Donald Trump Announces White House Speech to React to Impeachment Acquittal

President Donald Trump will address the nation in a Thursday speech following his acquittal on two [...]

President Donald Trump will address the nation in a Thursday speech following his acquittal on two articles of impeachment. The president, who on Wednesday was acquitted in a vote of 52-48 on Article 1, abuse of power, and in a 53-47 on Article II, obstruction of Congress, will take the pulpit on noon ET Thursday, less than 24 hours after the Senate vote, he announced in a tweet.

According to aides who spoke to USA Today, Trump has "talked with people for days about what he might say after acquittal," and reportedly "talked more excitedly about his impeachment speech than he did the State of the Union."

Thursday's speech, however, will not mark the first time Trump has reacted to his acquittal.

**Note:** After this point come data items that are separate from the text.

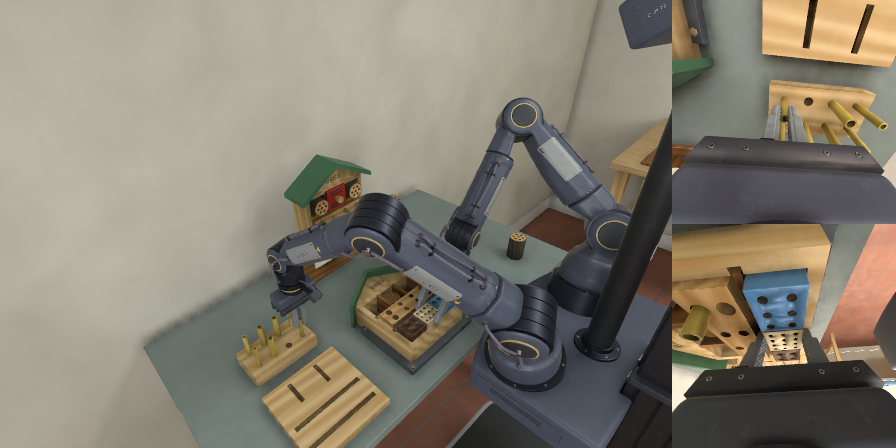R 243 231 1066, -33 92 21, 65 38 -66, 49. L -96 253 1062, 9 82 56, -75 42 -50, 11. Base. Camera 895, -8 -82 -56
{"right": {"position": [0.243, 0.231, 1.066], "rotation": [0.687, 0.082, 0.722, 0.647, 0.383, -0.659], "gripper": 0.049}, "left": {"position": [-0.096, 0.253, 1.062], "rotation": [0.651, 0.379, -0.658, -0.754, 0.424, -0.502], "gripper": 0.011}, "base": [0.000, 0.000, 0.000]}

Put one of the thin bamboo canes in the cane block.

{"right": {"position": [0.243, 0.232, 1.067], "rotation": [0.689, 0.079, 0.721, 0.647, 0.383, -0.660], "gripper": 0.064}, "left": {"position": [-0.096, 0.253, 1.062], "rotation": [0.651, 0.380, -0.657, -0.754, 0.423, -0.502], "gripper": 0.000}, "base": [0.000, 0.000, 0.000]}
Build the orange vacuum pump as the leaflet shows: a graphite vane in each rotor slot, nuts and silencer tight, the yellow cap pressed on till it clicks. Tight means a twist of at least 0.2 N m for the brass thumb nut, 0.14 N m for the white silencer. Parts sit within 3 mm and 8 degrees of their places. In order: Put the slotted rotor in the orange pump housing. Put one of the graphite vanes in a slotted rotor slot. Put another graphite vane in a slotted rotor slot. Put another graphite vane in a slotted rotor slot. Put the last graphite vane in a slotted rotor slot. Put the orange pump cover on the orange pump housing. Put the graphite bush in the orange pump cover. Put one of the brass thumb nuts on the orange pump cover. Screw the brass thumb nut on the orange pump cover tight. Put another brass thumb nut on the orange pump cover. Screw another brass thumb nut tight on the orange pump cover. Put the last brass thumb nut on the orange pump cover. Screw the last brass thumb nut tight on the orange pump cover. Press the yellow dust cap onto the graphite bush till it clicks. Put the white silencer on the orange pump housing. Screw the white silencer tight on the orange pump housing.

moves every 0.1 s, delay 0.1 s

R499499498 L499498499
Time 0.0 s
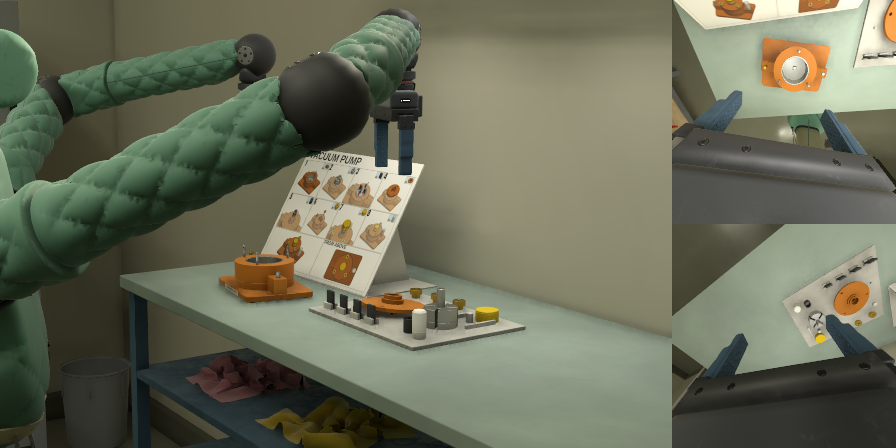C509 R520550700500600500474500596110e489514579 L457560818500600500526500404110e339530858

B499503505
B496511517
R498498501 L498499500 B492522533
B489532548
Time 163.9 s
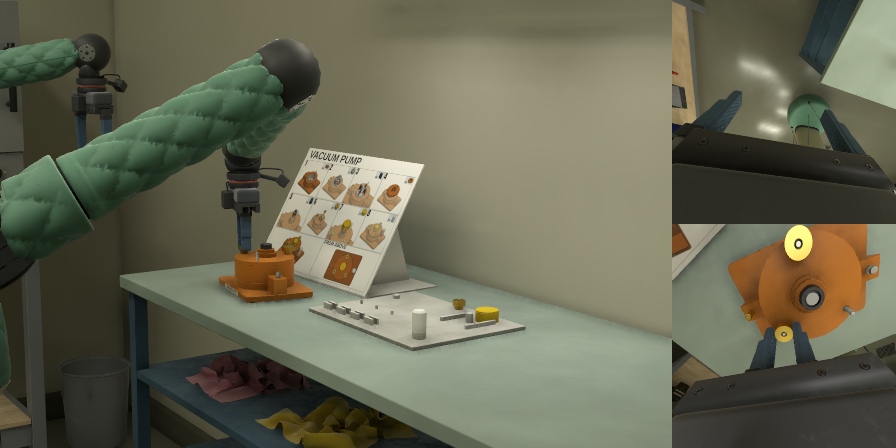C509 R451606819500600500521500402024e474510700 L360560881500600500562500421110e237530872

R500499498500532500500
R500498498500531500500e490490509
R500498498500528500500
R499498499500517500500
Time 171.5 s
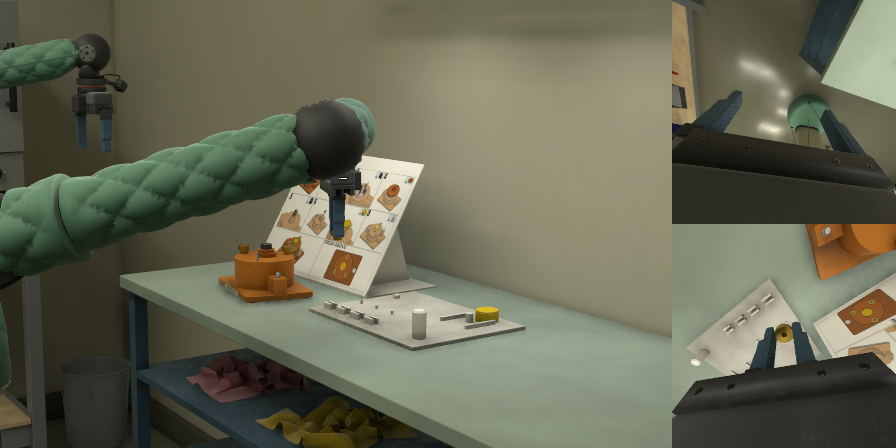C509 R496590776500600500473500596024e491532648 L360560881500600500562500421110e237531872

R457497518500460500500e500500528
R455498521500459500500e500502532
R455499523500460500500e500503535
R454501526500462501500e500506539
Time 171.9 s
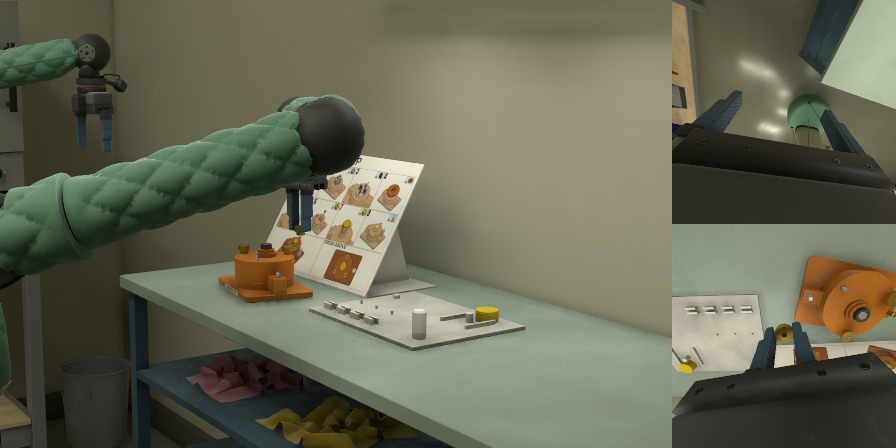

Just minutes after the final votes were tallied, the president took to Twitter to celebrate, sharing a 30-second-long video featuring a TIME magazine cover with the headline "How Trumpism Will Outlast Trump." With campaign signs showing Trump running for president through 2048 and beyond, the video ended with the words, "Trump 4EVA."

The president has also reacted to the acquittal by slamming Sen. Mitt Romney, who was the only person in the Senate to cross party lines when he voted to convict Trump on Article I. Romney did not, however, vote to convict the president on Article II.

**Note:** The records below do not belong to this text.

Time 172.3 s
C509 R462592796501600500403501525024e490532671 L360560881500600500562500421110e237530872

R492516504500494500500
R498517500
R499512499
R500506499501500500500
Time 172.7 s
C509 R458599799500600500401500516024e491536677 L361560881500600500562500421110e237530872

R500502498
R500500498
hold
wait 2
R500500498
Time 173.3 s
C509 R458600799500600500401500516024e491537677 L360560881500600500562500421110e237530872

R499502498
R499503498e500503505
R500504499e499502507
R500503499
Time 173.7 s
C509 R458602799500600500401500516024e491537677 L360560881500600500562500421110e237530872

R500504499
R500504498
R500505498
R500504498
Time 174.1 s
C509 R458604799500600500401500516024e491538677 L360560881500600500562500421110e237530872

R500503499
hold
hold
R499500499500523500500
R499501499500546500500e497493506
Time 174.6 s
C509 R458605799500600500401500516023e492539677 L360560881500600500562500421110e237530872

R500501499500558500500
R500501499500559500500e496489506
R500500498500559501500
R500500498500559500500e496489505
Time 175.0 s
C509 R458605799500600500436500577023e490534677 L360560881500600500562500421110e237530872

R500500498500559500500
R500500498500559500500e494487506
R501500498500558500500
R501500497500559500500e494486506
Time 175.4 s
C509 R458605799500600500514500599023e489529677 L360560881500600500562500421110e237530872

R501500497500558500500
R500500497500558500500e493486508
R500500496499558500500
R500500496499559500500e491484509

In a minute-long video shared by the president Wednesday night, Romney is branded as as "a Democrat secret asset" who "tried to infiltrate Trump's administration as secretary of state" while "posing as a Republican."

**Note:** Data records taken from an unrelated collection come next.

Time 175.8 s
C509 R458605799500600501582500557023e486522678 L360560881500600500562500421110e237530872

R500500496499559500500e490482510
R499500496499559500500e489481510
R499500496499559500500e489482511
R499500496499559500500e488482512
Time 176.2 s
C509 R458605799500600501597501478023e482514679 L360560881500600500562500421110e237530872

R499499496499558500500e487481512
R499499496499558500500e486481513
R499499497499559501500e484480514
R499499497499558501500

Just after midnight, Trump again addressed Romney, calling him a "failed presidential candidate" who, had he "devoted the same energy and anger to defeating a faltering Barack Obama as he sanctimoniously does to me, he could have won the election. Read the Transcripts!"

Meanwhile, the White House, in a statement, accused the impeachment trial of being "another with-hunt" that was an attempt to overturn the results of the 2016 election and interfere with the 2020 election.